Apostas online e PIX impulsionam agiotagem no Brasil
"Empréstimo
pelo PIX em menos de um minuto" é o que
promete uma série de anúncios em redes sociais. A oferta de crédito sem maiores
exigências vem atraindo muitos brasileiros, com algumas comunidades nas redes
contando com mais de 60 mil membros, enquanto os perfis que se descrevem como
agiotas acumulam seguidores.
A facilidade do
sistema de pagamento digital, através do sistema de pagamentos instantâneos do
Banco Central, é um dos fatores por trás da proliferação de ofertas, mas cada
vez mais o vício das apostas online também se destaca, por impulsionar o
problema.
Basta uma pesquisa um
pouco mais aprofundada nas redes para encontrar os primeiros riscos do crédito
alternativo.
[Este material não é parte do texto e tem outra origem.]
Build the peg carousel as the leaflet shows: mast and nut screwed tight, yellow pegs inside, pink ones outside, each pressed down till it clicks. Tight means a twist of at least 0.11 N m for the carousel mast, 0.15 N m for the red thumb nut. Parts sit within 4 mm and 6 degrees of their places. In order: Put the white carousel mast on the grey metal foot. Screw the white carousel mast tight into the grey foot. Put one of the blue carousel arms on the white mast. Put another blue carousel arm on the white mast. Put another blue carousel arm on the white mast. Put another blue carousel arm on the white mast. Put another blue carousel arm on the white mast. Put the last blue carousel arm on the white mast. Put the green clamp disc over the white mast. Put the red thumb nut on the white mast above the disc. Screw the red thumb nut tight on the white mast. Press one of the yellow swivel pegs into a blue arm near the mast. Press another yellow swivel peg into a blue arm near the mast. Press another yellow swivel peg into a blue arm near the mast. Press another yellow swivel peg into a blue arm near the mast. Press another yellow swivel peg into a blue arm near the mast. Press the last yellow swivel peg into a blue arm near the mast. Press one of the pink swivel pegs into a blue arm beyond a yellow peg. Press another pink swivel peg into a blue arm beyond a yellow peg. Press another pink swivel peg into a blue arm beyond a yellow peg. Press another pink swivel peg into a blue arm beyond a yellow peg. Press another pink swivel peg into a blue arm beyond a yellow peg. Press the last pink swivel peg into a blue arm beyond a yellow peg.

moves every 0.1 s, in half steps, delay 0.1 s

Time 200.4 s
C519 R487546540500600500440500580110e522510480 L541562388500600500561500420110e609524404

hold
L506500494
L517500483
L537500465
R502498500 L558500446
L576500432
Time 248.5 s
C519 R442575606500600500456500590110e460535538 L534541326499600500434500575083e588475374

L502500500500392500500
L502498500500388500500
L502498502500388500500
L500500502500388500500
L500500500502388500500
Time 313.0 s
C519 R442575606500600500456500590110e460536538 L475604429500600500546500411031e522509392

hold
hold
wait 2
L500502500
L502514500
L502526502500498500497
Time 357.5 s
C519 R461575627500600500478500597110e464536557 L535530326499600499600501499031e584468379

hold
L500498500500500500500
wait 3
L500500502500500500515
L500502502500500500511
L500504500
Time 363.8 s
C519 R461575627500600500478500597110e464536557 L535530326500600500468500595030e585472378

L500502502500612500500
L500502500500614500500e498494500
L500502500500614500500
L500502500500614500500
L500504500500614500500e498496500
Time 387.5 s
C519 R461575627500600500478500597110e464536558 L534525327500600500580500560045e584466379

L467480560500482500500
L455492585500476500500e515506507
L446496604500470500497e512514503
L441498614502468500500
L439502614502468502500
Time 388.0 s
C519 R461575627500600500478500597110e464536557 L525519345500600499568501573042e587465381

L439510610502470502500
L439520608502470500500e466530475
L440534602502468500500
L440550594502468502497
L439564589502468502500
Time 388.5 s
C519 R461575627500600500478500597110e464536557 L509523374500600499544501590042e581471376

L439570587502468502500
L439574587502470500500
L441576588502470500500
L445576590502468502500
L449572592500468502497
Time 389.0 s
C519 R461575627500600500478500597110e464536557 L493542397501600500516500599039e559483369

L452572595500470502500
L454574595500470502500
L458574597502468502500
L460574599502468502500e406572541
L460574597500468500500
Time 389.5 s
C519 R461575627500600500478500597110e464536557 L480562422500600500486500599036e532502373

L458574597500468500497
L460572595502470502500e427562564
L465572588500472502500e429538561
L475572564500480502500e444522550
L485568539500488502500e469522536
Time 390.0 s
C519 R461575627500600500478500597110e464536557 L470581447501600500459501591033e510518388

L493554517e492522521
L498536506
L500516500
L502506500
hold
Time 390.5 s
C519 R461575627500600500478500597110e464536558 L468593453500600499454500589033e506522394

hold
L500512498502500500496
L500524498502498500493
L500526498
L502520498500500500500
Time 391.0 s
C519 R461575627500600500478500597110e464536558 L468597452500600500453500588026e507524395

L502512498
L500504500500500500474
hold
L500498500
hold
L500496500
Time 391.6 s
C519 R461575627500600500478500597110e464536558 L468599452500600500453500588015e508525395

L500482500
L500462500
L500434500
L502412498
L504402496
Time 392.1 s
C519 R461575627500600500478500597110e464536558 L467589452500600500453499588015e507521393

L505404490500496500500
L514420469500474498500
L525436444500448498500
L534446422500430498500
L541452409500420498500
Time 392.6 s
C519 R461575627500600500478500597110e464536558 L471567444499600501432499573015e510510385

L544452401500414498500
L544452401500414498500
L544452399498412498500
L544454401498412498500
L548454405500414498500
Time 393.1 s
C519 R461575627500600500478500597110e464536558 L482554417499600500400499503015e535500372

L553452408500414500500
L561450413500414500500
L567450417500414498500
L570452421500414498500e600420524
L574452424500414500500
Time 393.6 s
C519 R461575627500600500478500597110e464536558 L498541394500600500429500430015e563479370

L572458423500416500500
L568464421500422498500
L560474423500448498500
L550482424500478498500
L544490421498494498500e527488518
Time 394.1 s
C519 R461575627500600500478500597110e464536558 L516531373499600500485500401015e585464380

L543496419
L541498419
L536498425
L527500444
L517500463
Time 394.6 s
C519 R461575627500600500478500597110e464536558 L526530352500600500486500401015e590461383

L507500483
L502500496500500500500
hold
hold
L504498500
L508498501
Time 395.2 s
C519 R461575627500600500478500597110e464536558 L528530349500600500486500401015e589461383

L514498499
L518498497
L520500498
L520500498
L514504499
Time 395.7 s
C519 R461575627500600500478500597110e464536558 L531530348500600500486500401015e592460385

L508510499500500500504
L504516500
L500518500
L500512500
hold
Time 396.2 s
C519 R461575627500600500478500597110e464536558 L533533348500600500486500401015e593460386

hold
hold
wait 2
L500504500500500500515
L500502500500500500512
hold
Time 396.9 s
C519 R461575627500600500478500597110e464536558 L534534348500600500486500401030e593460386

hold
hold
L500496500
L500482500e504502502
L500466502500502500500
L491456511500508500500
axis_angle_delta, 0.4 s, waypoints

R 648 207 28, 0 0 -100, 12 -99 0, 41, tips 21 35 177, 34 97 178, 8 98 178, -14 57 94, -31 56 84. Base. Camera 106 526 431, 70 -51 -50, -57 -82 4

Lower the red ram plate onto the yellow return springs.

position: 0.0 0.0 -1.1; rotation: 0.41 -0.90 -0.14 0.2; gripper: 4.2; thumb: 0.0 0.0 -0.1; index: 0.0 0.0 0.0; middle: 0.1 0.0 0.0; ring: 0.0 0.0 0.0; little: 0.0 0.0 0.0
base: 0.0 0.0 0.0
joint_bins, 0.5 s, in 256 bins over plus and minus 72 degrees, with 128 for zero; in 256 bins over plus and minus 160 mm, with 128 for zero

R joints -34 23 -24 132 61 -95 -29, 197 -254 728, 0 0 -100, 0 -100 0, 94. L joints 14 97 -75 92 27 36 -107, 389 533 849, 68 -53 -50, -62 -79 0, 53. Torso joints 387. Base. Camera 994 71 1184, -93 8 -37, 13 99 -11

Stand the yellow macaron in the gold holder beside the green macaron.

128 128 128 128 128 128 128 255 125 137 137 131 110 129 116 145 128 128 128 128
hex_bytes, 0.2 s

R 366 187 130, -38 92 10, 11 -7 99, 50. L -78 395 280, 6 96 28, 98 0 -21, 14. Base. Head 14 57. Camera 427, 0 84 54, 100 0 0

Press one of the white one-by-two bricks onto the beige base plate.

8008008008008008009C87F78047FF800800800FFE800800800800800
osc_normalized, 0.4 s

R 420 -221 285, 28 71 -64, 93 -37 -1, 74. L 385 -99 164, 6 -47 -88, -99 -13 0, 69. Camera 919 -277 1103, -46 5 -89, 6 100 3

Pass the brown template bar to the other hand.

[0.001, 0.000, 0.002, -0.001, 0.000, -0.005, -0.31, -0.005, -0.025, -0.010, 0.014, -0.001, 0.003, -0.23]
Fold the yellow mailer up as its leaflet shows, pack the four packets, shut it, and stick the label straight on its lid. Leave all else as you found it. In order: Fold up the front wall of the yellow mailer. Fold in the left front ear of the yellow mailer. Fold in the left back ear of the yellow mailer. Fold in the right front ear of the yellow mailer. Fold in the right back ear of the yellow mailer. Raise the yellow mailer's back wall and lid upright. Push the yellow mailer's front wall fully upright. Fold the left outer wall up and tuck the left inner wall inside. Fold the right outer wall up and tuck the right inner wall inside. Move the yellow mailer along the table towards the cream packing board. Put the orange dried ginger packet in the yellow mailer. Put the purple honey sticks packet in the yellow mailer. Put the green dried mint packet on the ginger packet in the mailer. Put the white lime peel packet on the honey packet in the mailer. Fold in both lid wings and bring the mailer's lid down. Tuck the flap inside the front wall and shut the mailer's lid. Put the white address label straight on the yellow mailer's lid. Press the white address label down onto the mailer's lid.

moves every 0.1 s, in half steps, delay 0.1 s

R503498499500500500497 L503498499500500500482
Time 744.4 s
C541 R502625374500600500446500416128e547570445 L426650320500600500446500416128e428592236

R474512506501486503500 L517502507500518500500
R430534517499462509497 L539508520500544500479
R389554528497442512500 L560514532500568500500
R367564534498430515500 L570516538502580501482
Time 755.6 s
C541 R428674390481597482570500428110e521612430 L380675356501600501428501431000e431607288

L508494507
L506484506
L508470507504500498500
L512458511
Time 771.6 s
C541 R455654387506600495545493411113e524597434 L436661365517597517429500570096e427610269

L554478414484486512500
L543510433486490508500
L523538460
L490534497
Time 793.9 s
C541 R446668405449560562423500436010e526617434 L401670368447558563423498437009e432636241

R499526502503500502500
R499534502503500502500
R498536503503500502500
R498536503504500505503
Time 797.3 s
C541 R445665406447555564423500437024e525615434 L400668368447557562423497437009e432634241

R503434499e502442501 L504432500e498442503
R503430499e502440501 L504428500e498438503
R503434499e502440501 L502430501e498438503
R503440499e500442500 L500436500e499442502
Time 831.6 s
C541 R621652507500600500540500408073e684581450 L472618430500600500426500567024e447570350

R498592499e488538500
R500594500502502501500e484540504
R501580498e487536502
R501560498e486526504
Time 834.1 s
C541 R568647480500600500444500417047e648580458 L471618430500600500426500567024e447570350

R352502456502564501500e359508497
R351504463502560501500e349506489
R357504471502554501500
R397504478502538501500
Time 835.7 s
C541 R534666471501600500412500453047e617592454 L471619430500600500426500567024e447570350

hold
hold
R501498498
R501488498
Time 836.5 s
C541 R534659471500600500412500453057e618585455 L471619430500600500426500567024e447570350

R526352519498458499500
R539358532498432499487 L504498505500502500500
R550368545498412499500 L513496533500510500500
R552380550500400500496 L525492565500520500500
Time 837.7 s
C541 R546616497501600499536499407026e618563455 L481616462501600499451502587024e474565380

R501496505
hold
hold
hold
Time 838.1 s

Diversos usuários reclamam de taxas abusivas e afirmam que não
conseguem pagar os valores acordados. Alguns denunciam golpes, não tendo recebido
valor algum e, por vezes, pagado algum sinal adiantado. Ainda mais grave:
crescem os relatos de extorsões por parte de grupos que emprestam dinheiro.
Em 2023, a polícia do
Mato Grosso realizou uma operação contra a chamada "Gangue do
Chicote", que se notabilizou no Estado por torturar suas vítimas com tal
instrumento e postar as imagens na internet, como represália pelos supostos não
pagamentos dos empréstimos.
Lena Carolina Forsman,
advogada criminalista da firma Bialski Advogados, lembra que o crime de
agiotagem – de menor pena, de seis meses a dois anos - normalmente ocorre
associado a outras infrações mais graves. Além das somas abusivas cobradas, a
especialista aponta um "efeito cascata" gerado pelos grupos,
enquadrando lavagem de capitais, estelionato, falsidade ideológica e associação
criminosa.
"A agiotagem é
muito mais praticada do que se imagina. Percebemos um aumento, na adoção com o
PIX ganhando protagonismo." Ela lembra que antes obter empréstimos era
mais complicado, normalmente envolvendo dinheiro em espécie e demandando contato
com assessores.
A educadora financeira
e professora da FGV-IDE Ana Paula Hornos aponta que os contatos com agiotas
acontecem muitas vezes por indicação de amigos que já utilizaram esses
serviços, e "as redes sociais e o PIX facilitam essas transações,
permitindo transferências instantâneas".
Segundo Forsman, a
liberação de crédito de forma mais fácil e menos burocrática incentiva as
vítimas a buscarem o serviço. Depois de enviada a verba, criminosos costumam
utilizar técnicas de manipulação, como ameaças, retaliação contra familiares ou
exposição social.
Sua experiência é que,
por desconhecer as leis, muitas vítimas não buscam ajuda legal, uma parte
sequer sabe como registrar uma denúncia relativa à questão. Além disso, há o
medo de retaliações e o temor do eventual estigma social.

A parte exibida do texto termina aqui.